Sin embargo, la idea de Éder no salió bien. El mar
prestaba un vaivén casi imperceptible a la balsa, suficiente
para retorcer la barriga de Sala y provocar tirantez en las
cuencas de sus ojos, que trataban de rebelarse ante ese
contoneo girándose en dirección contraria.
—Creo que volveré a vomitar.
—Vamos…, te acostumbrarás. Mira al horizonte, esas
nubes imposibles de alcanzar.
Sala no pudo resistirlo e impregnó las aguas con lo que
salió de su boca.
Ella no entendía cómo se mareaba en barco. Recordaba una semana de viaje desde las costas de Plúbea hasta
Mesolia, en su juventud. Entonces era una adolescente
y cruzó el Tesén en una nave comercial, un carguero de
gran calado con el que llegó por primera vez a Vestigia.

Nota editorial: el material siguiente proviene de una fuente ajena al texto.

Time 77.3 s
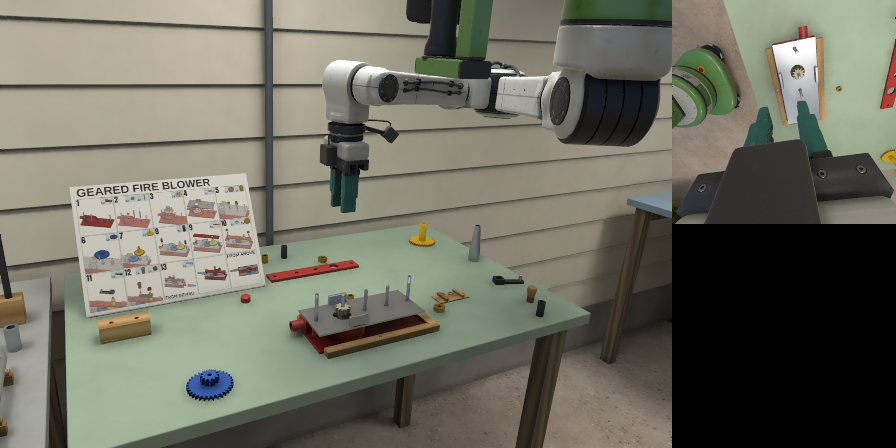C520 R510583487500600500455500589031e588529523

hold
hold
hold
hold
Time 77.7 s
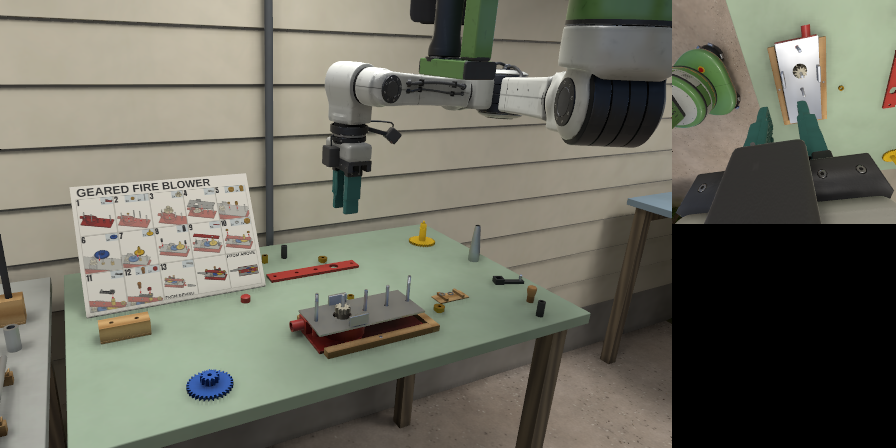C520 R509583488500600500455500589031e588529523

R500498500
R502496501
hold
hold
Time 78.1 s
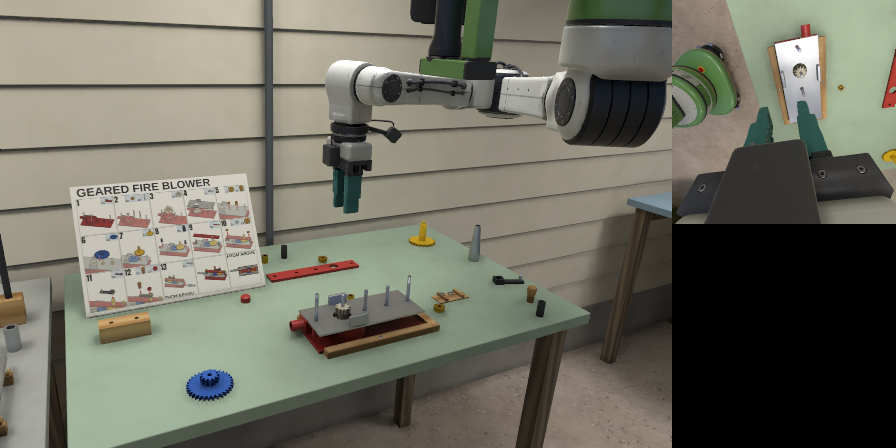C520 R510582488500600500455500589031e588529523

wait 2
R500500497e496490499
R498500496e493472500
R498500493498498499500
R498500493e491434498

Recordaba haberse divertido buscando con la mirada
peces que brincaban en las aguas; escuchaba el casco del
barco sesgar el mar y exploraba cada una de las cubiertas
y entresijos del navío.
—Intentaremos pescar otro de estos… y volveremos al
barco. Creo que la balsa te sienta peor.
Éder tenía paciencia. No la reprendía o atosigaba.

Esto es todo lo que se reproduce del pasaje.